La besace de Jean de La Fontaine

Jupiter dit un jour : « Que tout ce qui respire

S’en vienne comparaître aux pieds de ma grandeur.

Si dans son composé quelqu’un trouve à redire,

Il peut le déclarer sans peur :

Je mettrai remède à la chose.

Venez, Singe; parlez le premier, et pour cause.

Voyez ces animaux ; faites comparaison

De leurs beautés avec les vôtres :

Etes-vous satisfait ? – Moi ? dit-il, pourquoi non ?

N’ai-je pas quatre pieds aussi bien que les autres?

Mon portrait jusqu’ici ne m’a rien reproché ;

Mais pour mon fière l’Ours, on ne l’a qu’ébauché :

Jamais, s’il me veut croire, il ne se fera peindre. »

L’Ours venant là-dessus, on crut qu’il s’allait plaindre.

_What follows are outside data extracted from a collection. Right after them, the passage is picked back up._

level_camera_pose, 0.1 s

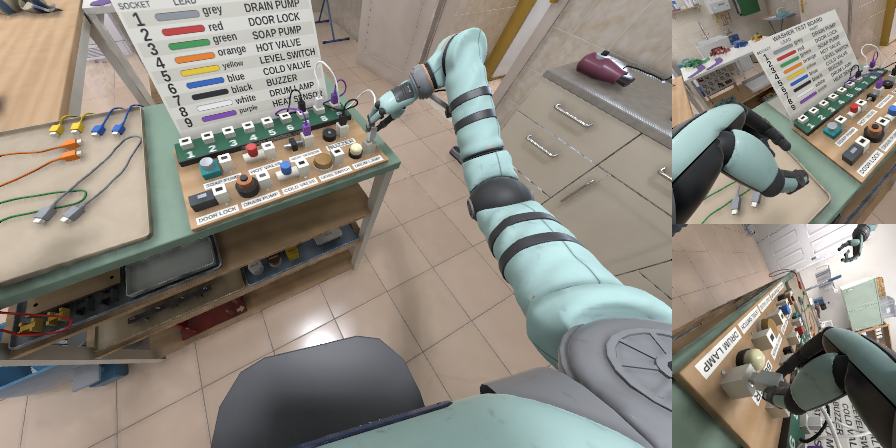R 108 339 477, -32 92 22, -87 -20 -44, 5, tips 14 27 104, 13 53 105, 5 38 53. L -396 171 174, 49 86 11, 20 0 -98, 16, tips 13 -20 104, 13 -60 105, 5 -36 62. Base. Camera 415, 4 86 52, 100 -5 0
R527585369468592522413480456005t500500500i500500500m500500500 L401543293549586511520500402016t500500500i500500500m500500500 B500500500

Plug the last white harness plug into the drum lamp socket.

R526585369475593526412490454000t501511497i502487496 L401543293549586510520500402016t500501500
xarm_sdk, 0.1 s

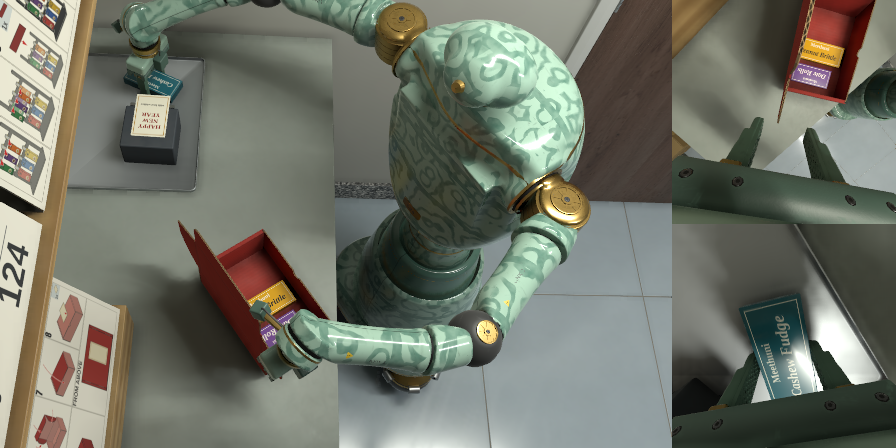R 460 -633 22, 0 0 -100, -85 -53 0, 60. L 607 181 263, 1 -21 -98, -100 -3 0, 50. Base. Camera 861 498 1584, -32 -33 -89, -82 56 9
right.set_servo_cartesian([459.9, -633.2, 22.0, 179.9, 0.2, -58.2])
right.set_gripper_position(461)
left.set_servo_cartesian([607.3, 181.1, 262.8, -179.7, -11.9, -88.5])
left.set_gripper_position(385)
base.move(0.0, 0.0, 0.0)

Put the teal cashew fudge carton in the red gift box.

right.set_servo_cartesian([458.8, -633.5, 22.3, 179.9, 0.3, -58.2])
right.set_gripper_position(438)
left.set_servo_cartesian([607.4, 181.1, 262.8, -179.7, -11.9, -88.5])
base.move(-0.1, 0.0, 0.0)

Tant s’en faut ; de sa forme il se loua très fort ;

Glosa sur l’Éléphant ; dit qu’on pourrait encore

Ajouter à sa queue, ôter à ses oreilles :

Que c’était une masse informe et sans beauté.

L’Éléphant étant écouté,

Tout sage qu’il était, dit des choses pareilles :

Il jugea qu’à son appétit

Dame Baleine était trop grosse.

Dame Fourmi trouva le Ciron trop petit,

Se croyant, pour elle, un colosse.

Jupin les renvoya s’étant censurés tous :

Du reste, content d’eux ; mais, parmi les plus fous,

Notre espèce excella; car tout ce que nous sommes,

Lynx envers nos pareils, et Taupes envers nous,

Nous nous pardonnons tout, et rien aux autres hommes :

On se voit d’un autre oeil qu’on ne voit son prochain.

Le Fabricateur souverain

Nous créa Besaciers tous de même manière ;

Tant ceux du temps passé que du temps d’aujourd’hui.

Il fit pour nos défauts la poche de derrière,

Et celle de devant pour les défauts d’autrui.